They are announcements of death, from lads who are shouting out in an uncertain handwriting, desperate, lads who are about to be killed dead. The mothers ask for an interview, a transfer, but however, right up to the death, that is denied, as in the case of Niki Aprile Gatti. Prison, the place that by definition is the safest and the most looked after in the world, is an arm of death that extends right down the peninsula from Genoa, to Florence, to Rovereto. Each year, about 180 detainees die in prison.
A third are suicides. The ones that take their own life are usually the lads being imprisoned for the first time. In 2009, there were sixty nine suicides, a record as never before, a suicide rate that is twenty one times the rate for the Italian population not in prison. It’s possible to think that it’s normal that that happens, in Italy like elsewhere. However, Canada has a rate that is four times lower than the Italian rate and the Polish Minister of Justice had to resign because of a suicide. In prison, the ones who survive and don’t commit suicide or get themselves suicided becomes habitual criminals, a danger to society when they return to freedom. The option of being on probation in the care of the social services has in fact been eliminated. Probation is a measure for re-education to protect the safety of the citizens. The prisoners on probation with the social services, in fact, almost never commit other crimes and go back inside: only three out of ten.
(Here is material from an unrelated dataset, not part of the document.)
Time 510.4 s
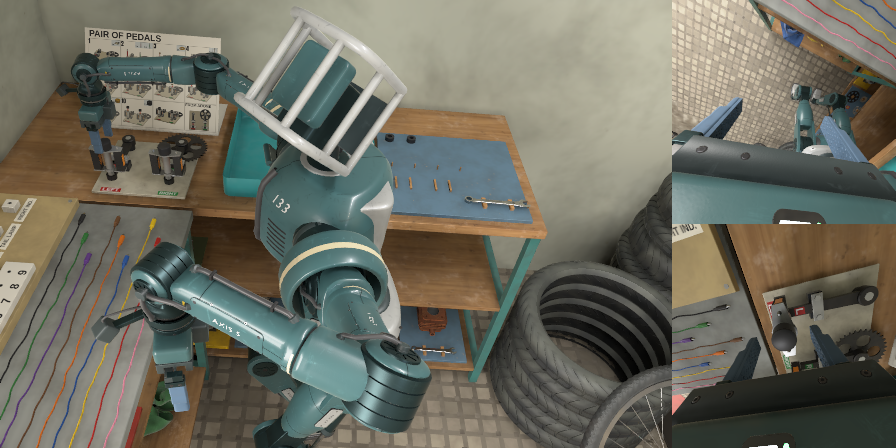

Those who serve their whole sentence in prison continue to commit crime: a good seven out of ten.
This book is a painful chorus of voices that tell us the story of infernal to-ing and fro-ing in which the death penalty is inflicted without a verdict, without guilt, without witnesses, and above all without anyone being guilty. The prison, like the uniform, is not put on trial, and anyone ending up behind bars is just a number with no longer any rights. The death penalty has never been abolished, it has evolved. Anyone, to general surprise, found dead in his cell, with a swollen face, his organs in a state of devastation, is just one who is “differently suicided”.( Beppe Grillo)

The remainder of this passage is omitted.